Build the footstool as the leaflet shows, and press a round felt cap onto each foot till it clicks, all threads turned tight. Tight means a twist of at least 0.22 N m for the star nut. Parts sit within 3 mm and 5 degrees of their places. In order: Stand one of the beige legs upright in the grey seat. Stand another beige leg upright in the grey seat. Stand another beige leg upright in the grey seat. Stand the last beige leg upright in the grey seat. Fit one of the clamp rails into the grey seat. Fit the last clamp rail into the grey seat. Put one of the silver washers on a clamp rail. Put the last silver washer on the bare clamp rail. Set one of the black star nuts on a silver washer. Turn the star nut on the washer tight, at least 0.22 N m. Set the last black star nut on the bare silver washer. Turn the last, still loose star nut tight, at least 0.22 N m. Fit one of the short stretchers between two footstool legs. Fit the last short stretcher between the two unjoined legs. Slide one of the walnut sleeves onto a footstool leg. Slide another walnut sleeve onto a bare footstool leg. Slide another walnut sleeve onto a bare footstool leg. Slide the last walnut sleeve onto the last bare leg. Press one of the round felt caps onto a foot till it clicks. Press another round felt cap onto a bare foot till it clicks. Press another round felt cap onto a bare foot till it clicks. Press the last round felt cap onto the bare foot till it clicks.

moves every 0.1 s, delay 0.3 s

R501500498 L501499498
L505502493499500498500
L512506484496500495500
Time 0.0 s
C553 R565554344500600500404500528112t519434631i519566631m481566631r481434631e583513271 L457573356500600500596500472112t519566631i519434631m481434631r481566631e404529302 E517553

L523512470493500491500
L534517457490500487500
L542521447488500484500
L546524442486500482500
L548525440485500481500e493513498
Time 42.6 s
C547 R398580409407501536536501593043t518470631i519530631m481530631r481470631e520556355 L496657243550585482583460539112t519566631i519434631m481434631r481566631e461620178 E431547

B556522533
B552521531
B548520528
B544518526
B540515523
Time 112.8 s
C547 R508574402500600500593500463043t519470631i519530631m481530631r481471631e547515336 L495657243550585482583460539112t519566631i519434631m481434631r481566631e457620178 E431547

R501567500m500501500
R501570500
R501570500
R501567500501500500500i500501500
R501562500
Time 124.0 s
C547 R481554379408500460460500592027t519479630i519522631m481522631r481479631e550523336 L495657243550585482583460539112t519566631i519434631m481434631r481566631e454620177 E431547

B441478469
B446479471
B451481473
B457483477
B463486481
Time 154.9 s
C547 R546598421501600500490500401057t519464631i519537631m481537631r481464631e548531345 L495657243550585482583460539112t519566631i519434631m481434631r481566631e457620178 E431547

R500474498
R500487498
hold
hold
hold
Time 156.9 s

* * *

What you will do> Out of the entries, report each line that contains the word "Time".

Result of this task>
Time 0.0 s
Time 42.6 s
Time 112.8 s
Time 124.0 s
Time 154.9 s
Time 156.9 s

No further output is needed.